Forgive me for speaking up, I'm a guy. But I'm a former (well I still moonlight) Emergency Medicine PA now starting my 4th year of DO school and my wife is a MD (Pediatrician). We have been married 12 years, together 14 (we met when my wife was a resident), and we now have an 11 year old boy, and a 9 year old girl. We have a pretty awesome life. I would echo a lot of what Susan said...everything is harder when you are a physician, the amount of flexibility you have to bring to the relationship is tremendous, and you have to have a partner who is unequivocally willing to share parenting (and you have to be willing to share, something that doesn't come easy to some moms.) That being said, it can be done, and there are a lot a people in my med school making it work, either with their new relationships or established ones.
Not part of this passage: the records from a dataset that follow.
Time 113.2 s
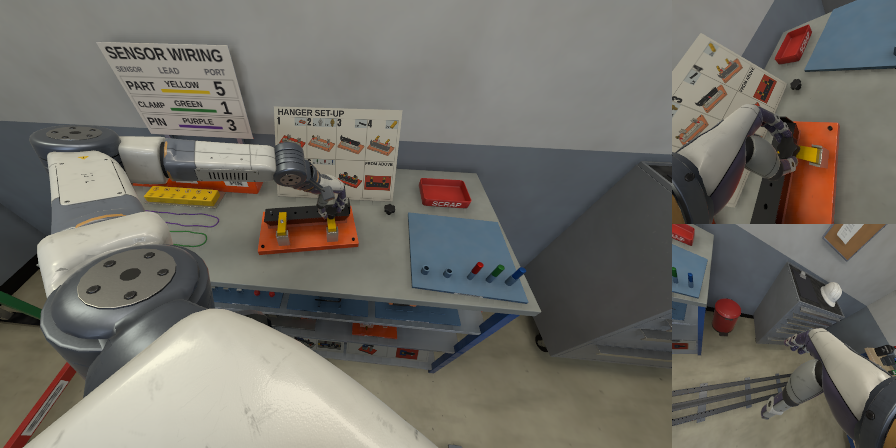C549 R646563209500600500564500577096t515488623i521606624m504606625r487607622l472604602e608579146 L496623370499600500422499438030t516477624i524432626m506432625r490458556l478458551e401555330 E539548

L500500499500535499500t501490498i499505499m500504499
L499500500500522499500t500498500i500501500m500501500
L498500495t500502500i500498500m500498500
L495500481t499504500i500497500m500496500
Make sure you have a support network and be open with friends and family for help. It can be done. Sometimes it's hard as hell, but my wife and I wouldn't change anything, and neither would our kids. As for being a DO, honestly, the most it means for me is that my wife teases me about being (almost) one! As Susan said, the line between DO and MD is getting narrower. I can agree more, with Susan's comment: "you can't go into EM for the lifestyle...you'll burnout" because the flip-side of shift work is just that, nights and weekends. Honestly, the work you'll do as an EM doc is more stressful than you generally will do as an EM PA, and from what Iv'e seen the hours are worse. (No disrespect to any PA's out there, I have 12+ years experience as a PA and am a Distinguished Fellow of the AAPA) Bottom line is, I would give you a healthy dose of reassurance that it can be done (with just a dash of Susan's realism). Best of luck to you. Crush those MCAT's!
ReplyDeleteI was initially a little confused by your question, because at first it seemed like you were asking whether it's possible to find a husband in med school/training. The answer to that question is: OF COURSE!!! Not only that, it's possible to have happy, healthy relationships and be a doctor at the same time. Also, you can have kids. I don't think any of this is all that earth shattering.
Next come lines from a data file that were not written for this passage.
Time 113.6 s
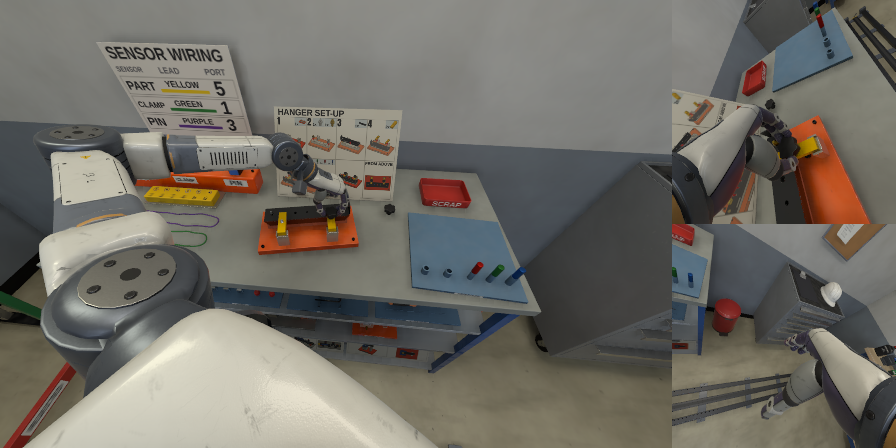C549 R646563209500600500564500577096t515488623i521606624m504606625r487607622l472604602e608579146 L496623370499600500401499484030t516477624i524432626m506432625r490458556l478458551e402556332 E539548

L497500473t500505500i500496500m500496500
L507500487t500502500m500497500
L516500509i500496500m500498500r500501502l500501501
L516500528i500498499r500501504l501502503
ReplyDeleteBut then I re-read your question and I wondered.... Are you turning to medicine as a back up career to being a stay at home mom since the husband hasn't materialized yet? If not, and you are truly passionate about becoming a doctor and can't see yourself happy in any other career, then go for it. If on the other hand, you really want to be a SAHM and that is truly your #1 goal in life, then I'd reconsider medicine. There are people who make part time doctoring work, who spend 4 days with their kids, and three days at work each week. But it can be difficult because of the debt load people take on, especially if your husband doesn't also have a well paying job, or if you want a lot of kids.
Just my 2 cents.
Emergency medicine is great. Nothing like saving lives and working with other adrenaline junkies. ;)
ReplyDeleteNote, I got married during med school but didn't have kids during residency. YMWV.
You need a good babysitter/nanny. Shift work is hard--my husband's got the regular job, so he's the one who picks them up and drops them off whenever I'm working. My sleep schedule is screwed up. But I can do swim lessons on Wed afternoon sometimes, and I can take them to play dates (mom benefits), but I can also earn coin doing everything from STEMIs to foot slivers at any time of day or night (doctor benefits).